1. Introduction
The propagation of ultrasonic waves through a medium is governed by fundamental interaction phenomena, including attenuation, scattering, reflection, and transmission [
1]. In solids, this behavior is primarily dictated by the elastic modulus and density. However, the material’s viscosity and its temperature dependence also exert a significant influence on wave propagation [
2,
3]. Temperature, in particular, plays a critical role among external factors. An increase in temperature not only reduces material density but also alters the elastic modulus, which in turn modifies the material’s viscosity and leads to changes in viscous loss due to thermal absorption [
4].
For polymeric materials, their unique viscoelasticity-the simultaneous manifestation of viscous fluid characteristics (energy dissipation) and elastic solid behavior (energy storage) serves as a critical distinguishing feature from metallic materials and represents the most effective indicator of mechanical properties [
5,
6]. Variations in molecular chain structure, glass transition temperature, and Young’s modulus, which stem from differences in manufacturing processes, raw materials, and key processing parameters like pressure and shear, are directly reflected in the material’s viscosity. Consequently, viscosity in polymers is a complex, temperature-and time-dependent property that varies significantly across different materials [
7,
8].
When a polymer is subjected to continuous ultrasonic irradiation, energy is dissipated as heat due to internal friction, a phenomenon termed viscous loss [
9,
10,
11]. Because different polymers possess distinct viscosities, their viscous loss characteristics vary accordingly. Conventional Fractional-Power-Dissipation (FPD) methods can quantify total ultrasonic energy loss but cannot differentiate between scattering loss and viscous loss [
12]. To isolate the viscous loss of different polymer materials from the total loss, real-time temperature monitoring using thermodynamic formulas presents a viable approach.
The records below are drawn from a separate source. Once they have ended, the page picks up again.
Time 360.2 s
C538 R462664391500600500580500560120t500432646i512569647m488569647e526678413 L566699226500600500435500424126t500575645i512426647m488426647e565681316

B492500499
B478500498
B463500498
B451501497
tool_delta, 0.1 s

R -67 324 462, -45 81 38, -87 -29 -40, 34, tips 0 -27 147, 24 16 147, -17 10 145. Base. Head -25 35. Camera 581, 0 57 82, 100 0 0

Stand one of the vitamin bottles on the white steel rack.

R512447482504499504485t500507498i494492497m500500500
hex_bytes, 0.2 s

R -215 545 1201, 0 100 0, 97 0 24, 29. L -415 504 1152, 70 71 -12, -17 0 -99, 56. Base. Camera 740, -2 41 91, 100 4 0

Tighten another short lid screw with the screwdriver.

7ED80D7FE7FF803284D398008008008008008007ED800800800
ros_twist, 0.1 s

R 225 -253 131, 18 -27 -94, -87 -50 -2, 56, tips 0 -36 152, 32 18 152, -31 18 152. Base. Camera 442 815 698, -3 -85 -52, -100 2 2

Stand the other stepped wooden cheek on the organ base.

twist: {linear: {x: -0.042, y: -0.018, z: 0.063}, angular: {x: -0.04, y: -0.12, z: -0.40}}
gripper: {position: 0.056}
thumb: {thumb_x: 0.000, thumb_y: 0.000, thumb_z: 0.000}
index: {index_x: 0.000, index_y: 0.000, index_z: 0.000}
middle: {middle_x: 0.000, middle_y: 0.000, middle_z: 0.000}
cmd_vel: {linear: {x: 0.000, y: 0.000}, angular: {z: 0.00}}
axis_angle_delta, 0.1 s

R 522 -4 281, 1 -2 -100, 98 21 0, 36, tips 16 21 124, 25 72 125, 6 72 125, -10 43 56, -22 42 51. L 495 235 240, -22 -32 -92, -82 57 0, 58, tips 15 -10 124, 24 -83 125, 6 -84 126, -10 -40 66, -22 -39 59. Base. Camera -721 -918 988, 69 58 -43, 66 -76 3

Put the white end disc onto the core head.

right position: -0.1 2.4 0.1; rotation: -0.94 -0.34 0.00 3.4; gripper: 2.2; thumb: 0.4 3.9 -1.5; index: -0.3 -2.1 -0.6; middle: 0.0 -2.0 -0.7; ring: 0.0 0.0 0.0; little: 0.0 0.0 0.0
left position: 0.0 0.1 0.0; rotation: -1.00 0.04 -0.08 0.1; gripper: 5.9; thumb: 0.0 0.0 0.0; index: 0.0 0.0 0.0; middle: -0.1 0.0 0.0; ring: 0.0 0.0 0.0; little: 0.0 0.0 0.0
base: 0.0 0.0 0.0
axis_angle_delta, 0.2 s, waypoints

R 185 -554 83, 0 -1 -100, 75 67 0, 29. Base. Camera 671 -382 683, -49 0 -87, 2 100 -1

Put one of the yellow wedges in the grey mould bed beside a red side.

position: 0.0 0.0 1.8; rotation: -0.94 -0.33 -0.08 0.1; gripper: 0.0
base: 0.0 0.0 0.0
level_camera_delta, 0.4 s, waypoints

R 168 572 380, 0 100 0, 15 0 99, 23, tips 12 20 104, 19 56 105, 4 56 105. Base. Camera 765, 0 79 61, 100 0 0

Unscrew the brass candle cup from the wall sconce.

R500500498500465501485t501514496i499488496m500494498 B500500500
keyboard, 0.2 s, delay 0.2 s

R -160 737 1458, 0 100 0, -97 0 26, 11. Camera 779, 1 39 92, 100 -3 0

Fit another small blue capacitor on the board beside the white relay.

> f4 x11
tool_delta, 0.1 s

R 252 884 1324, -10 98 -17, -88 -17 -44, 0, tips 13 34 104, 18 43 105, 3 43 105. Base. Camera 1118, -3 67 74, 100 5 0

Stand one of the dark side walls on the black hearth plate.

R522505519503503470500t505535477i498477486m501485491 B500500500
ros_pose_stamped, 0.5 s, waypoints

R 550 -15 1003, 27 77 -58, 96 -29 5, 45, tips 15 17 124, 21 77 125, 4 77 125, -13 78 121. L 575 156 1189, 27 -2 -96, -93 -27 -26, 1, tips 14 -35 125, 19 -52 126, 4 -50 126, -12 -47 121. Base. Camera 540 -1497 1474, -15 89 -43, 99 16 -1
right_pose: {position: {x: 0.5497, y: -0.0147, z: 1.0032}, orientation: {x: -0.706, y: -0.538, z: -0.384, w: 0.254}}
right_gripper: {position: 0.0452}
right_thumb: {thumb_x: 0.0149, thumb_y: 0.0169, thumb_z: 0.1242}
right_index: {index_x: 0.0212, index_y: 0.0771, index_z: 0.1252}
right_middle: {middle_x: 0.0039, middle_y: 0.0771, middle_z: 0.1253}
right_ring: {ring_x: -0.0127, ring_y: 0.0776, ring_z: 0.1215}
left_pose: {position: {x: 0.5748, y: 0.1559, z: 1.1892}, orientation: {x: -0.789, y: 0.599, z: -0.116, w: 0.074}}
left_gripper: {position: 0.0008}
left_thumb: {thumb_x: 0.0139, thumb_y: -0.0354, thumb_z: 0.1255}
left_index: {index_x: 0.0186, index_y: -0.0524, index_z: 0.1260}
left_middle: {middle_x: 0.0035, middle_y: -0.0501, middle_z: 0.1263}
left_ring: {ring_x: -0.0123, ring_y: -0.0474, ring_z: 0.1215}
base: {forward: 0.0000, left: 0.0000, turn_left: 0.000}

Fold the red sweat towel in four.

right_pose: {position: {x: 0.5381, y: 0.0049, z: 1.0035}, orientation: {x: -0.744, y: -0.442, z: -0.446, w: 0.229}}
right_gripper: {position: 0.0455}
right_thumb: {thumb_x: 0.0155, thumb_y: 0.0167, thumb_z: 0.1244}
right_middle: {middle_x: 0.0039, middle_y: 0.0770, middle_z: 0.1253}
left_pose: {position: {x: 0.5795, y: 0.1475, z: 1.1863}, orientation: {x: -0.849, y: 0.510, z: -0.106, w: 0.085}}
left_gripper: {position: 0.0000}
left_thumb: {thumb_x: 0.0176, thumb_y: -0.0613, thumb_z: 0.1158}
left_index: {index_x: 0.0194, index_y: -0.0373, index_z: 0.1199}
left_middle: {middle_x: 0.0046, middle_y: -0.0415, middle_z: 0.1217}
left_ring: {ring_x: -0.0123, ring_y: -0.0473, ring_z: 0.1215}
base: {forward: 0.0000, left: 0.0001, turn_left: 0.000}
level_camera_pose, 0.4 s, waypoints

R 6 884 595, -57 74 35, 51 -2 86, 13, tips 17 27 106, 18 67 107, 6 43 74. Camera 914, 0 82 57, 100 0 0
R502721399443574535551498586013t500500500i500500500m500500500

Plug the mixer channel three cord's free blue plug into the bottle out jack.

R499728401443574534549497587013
Traditional temperature measurement techniques, which rely on achieving thermodynamic equilibrium, are typically limited to surface measurements and cannot capture internal viscous heating phenomena [
13,
14,
15]. Current ultrasonic thermometry technologies offer several alternatives. One approach involves analyzing the time-of-flight shift in ultrasonic echo signals before and after heating to establish a correlation with temperature change [
16]. Another method utilizes the frequency shift in the propagating wave, which is also temperature-dependent [
17]. Still other technique utilizes the attenuation characteristics of ultrasonic waves during propagation in a medium, combining the relationship between the attenuation coefficient and temperature change to achieve non-destructive measurement of temperature [
18].
However, none of the aforementioned techniques utilize the relationship between temperature and viscosity. This study employs a phase-shift thermometry method based on transmitted signals. The core principle lies in detecting phase variations in the transmitted signal, which are caused by minute changes in sound velocity during temperature fluctuations. Ultrasonic irradiation induces viscous heating; by measuring the resulting phase shift, we can determine the internal temperature rise. Correlating this temperature change with viscous loss allows for the calculation of its proportion relative to total energy dissipation. This approach has inherent limitations and is only applicable to linear viscoelastic materials—those exhibiting a stress response that follows the Boltzmann superposition principle with respect to strain history under small-strain conditions. It is not applicable to non-Newtonian materials.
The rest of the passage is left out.